With increased restrictions on movement, humanitarian organizations’ access to vulnerable populations becomes significantly harder. Prior to the COVID-19 outbreak, areas like Sinjar in Iraq and Taiz in Yemen were difficult for humanitarian organizations to reach. The plethora of armed actors, numerous checkpoints, and ongoing conflict have always been impediments in reaching vulnerable populations. Now, however, these areas risk becoming more isolated and secluded as their vulnerable inhabitants struggle to combat the spread of this virus.
According to the Norwegian Refugee Council’s experience, displaced “populations are often left out of disaster and epidemic preparedness planning, even at the best of times.” Therefore, local authorities, international organizations and donors must work jointly to ensure full inclusion of displaced communities in national response plans. The international community also needs to ensure that displaced communities are prioritized in vaccine programs and other response efforts to tackle this outbreak.

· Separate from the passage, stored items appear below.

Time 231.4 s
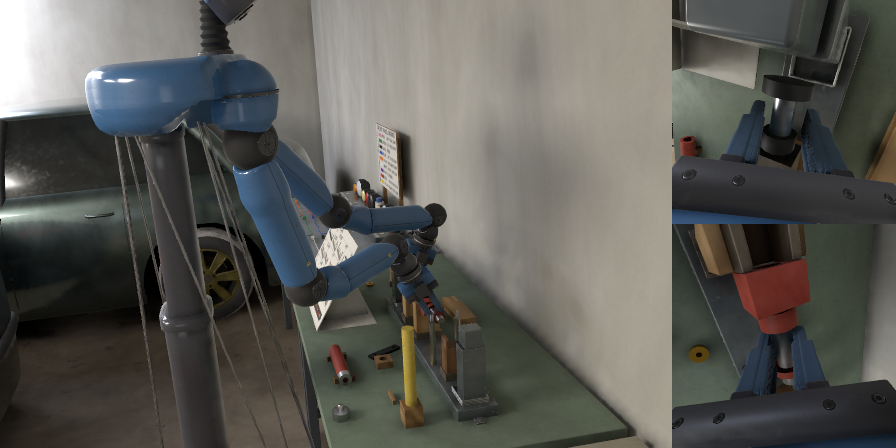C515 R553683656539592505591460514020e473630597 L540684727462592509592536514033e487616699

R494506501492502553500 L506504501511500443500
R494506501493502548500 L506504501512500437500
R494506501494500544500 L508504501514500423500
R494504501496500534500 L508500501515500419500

All displaced communities should have equal access to healthcare services, particularly in areas where living conditions for refugees and internally displaced communities are currently dismal. Local governments must allow humanitarian access to all populations and not politicize aid to areas exclusively under their control. All preventative measures undertaken by governments must be applied to all populations in its territory in a non-discriminatory manner. Additionally, it is imperative that this outbreak does not lead to further stigmatization of already vulnerable and marginalized groups.
Humanitarian donors have role to play as well. Humanitarian organizations need the funding flexibility to be able to scale up water, sanitation, and hygiene programs, improve the health response, and take other necessary actions to help avoid a catastrophe.
Humanitarian organizations also play a critical role in combatting panic and misinformation. Part of the humanitarian communities’ work is ensuring displaced people have access to accurate information and raise awareness on how people can protect themselves. The alarmist language often used to describe this virus risks raising fears among the displaced population—a group that has already been exposed to trauma—and humanitarians play a role in balancing raising awareness with calmly setting realistic expectations.
Although governments around the world are working to combat the COVID-19 pandemic, it is important that refugee populations are included in these protection efforts. The world is dealing with an indiscriminate virus, meaning inclusive and non-discriminatory policies are the only way to eliminate this pandemic comprehensively.
Basma Alloush is a former Nonresident Fellow at TIMEP focusing on humanitarian trends and emerging issues in MENA.